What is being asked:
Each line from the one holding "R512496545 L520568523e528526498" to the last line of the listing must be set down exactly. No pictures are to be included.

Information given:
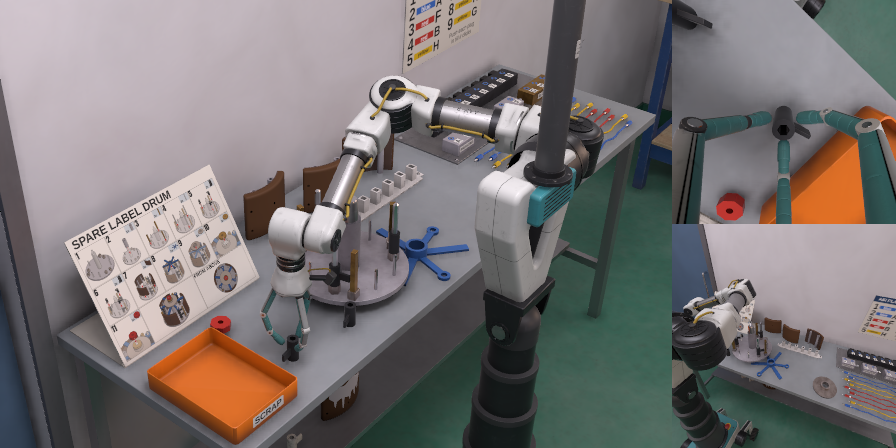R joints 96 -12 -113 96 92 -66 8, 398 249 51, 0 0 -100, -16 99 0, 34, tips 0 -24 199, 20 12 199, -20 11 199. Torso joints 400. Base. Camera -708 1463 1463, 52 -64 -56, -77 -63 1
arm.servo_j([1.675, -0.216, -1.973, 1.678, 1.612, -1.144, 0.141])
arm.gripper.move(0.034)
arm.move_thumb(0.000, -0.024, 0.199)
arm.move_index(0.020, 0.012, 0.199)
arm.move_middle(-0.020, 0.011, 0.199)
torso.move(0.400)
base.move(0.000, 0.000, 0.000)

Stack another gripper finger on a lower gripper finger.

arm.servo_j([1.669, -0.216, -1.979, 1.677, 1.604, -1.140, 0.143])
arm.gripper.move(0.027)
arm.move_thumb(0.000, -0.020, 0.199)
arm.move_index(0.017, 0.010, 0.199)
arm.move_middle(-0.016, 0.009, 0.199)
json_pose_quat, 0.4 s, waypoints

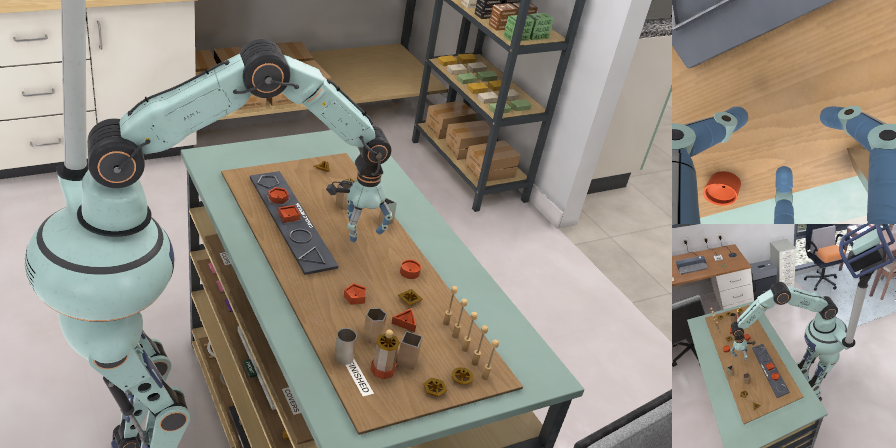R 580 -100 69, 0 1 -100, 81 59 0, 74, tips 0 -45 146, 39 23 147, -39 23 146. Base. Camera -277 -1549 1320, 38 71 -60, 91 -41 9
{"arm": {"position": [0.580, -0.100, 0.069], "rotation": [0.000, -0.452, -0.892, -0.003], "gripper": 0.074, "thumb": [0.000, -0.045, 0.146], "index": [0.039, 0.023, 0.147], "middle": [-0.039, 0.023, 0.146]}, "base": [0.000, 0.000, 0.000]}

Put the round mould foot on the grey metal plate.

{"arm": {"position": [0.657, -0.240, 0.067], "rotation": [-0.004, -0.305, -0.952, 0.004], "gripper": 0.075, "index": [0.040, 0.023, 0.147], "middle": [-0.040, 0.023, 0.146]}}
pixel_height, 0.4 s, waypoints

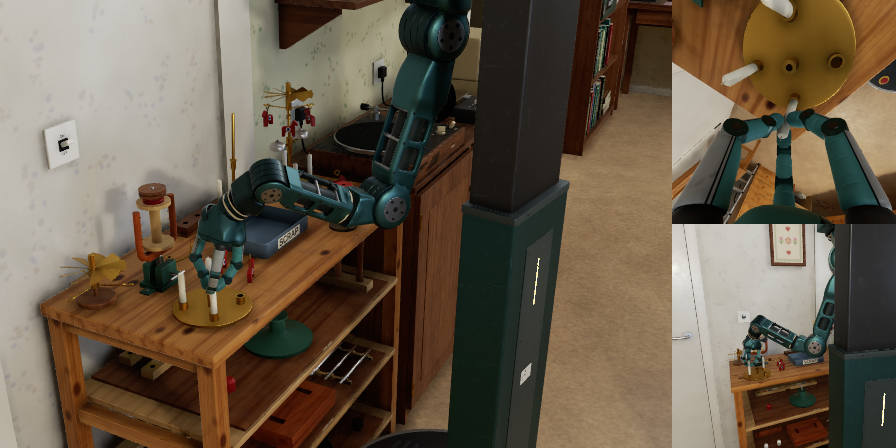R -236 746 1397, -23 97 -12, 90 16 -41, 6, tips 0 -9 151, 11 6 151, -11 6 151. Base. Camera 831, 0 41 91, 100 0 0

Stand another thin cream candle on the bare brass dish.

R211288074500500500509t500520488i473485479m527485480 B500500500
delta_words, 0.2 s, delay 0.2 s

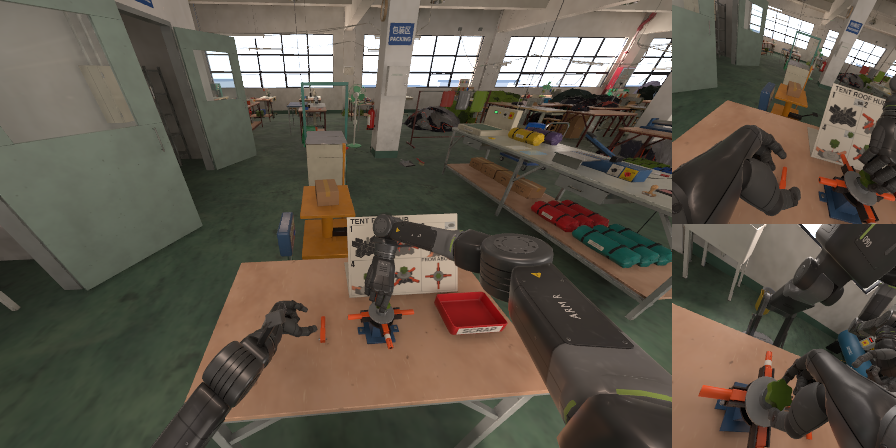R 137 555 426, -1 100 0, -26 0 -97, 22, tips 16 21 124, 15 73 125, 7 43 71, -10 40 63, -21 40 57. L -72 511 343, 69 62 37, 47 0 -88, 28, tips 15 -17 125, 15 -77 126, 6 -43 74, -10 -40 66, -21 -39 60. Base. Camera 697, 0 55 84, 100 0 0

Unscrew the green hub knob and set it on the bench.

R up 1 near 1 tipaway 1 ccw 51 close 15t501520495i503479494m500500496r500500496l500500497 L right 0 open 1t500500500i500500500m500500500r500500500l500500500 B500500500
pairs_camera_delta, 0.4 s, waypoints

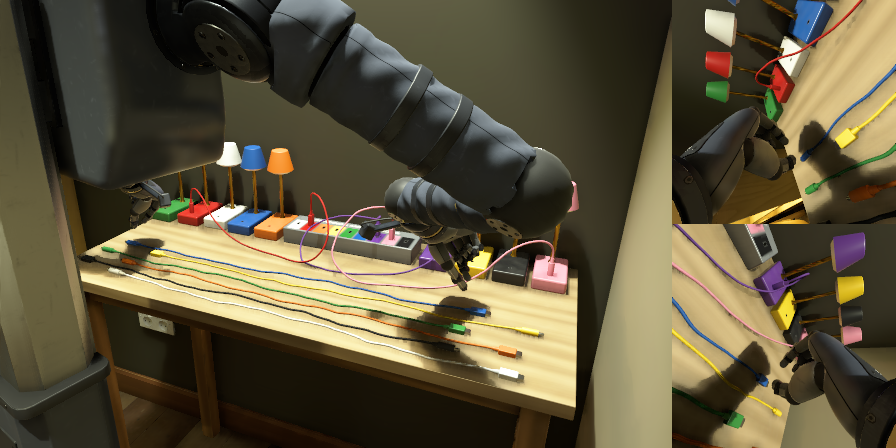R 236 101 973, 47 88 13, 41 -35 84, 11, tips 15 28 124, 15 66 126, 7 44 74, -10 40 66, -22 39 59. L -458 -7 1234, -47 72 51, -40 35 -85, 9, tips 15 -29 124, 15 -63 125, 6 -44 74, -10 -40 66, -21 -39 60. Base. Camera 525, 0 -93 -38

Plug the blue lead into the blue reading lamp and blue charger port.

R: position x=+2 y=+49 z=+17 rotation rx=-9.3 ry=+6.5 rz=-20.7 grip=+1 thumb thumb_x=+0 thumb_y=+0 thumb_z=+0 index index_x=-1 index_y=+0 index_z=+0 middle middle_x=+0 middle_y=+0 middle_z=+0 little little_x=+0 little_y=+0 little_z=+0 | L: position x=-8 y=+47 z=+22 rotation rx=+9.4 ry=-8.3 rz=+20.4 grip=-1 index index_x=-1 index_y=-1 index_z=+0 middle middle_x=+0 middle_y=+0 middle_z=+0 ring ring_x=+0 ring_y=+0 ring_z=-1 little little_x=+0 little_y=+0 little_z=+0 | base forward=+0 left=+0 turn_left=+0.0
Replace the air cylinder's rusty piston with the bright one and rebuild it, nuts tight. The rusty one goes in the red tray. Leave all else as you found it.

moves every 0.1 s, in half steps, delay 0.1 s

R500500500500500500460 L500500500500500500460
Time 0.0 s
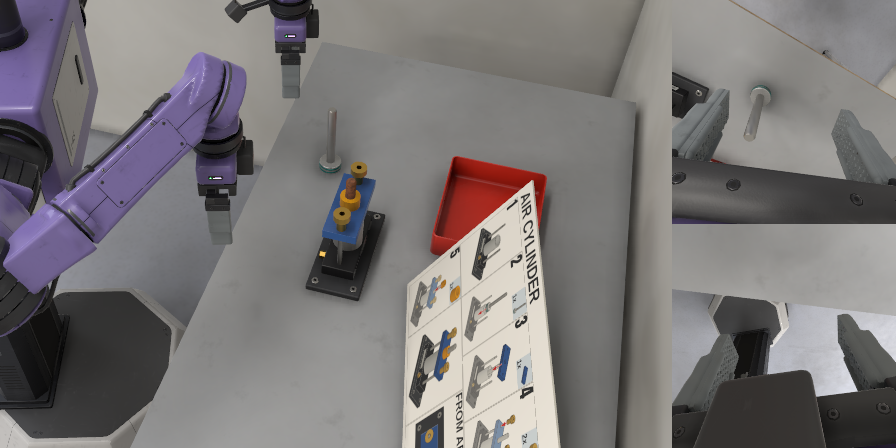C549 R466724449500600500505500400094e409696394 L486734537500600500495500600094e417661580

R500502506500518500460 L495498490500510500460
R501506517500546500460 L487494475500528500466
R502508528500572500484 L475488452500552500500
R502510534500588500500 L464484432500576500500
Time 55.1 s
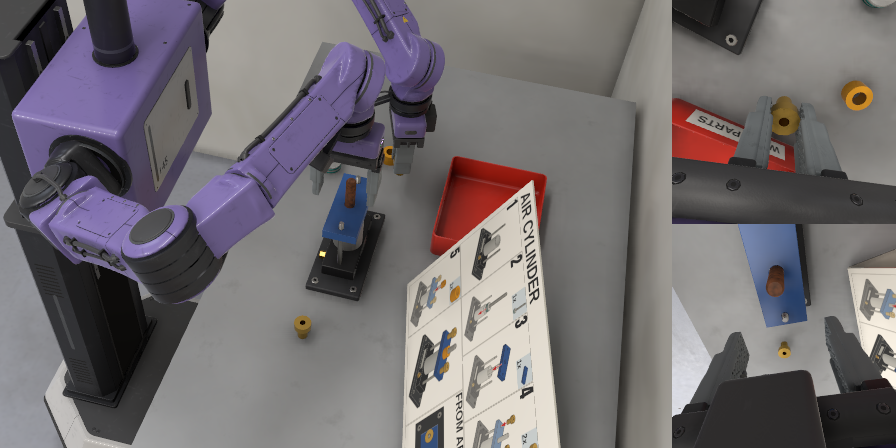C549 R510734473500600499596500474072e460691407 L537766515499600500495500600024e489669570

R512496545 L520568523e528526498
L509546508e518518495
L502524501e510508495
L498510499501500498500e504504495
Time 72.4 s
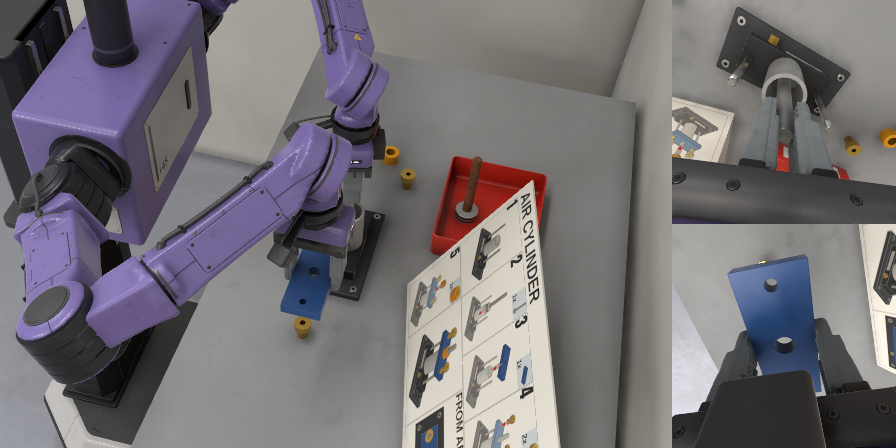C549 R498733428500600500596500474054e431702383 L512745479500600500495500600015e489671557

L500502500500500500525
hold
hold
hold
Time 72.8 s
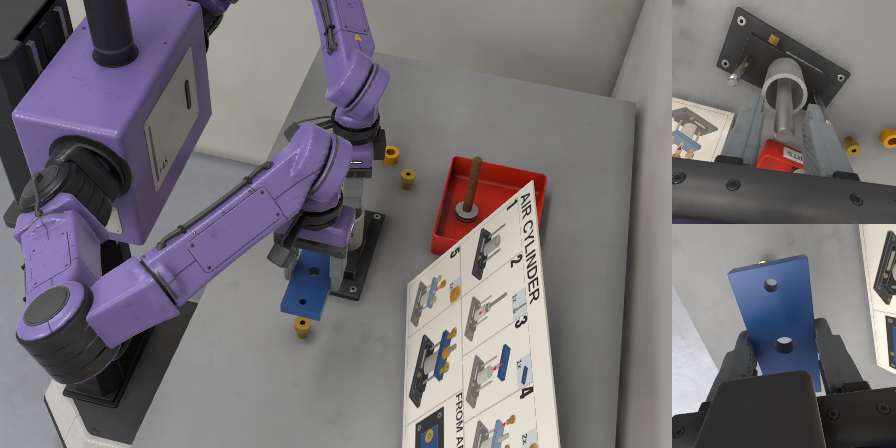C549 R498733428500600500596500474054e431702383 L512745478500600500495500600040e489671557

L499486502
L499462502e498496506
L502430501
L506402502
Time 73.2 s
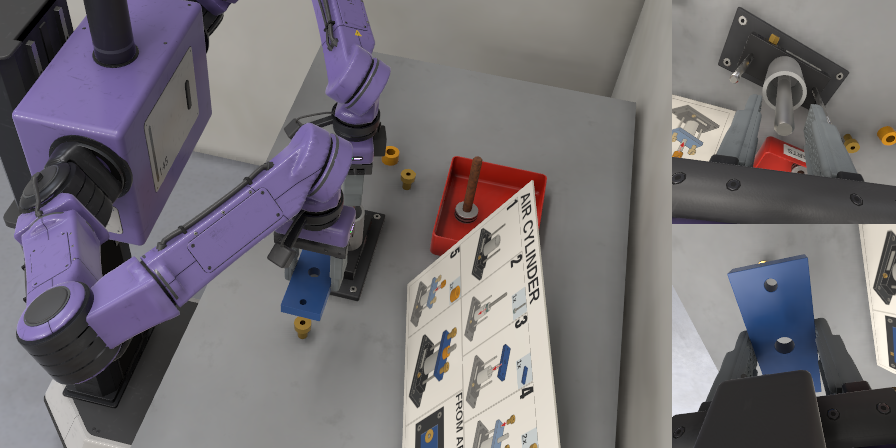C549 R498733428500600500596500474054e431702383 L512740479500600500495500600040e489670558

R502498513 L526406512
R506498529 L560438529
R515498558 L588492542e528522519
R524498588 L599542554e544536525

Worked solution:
R512496545 L520568523e528526498
L509546508e518518495
L502524501e510508495
L498510499501500498500e504504495
Time 72.4 s
C549 R498733428500600500596500474054e431702383 L512745479500600500495500600015e489671557

L500502500500500500525
hold
hold
hold
Time 72.8 s
C549 R498733428500600500596500474054e431702383 L512745478500600500495500600040e489671557

L499486502
L499462502e498496506
L502430501
L506402502
Time 73.2 s
C549 R498733428500600500596500474054e431702383 L512740479500600500495500600040e489670558

R502498513 L526406512
R506498529 L560438529
R515498558 L588492542e528522519
R524498588 L599542554e544536525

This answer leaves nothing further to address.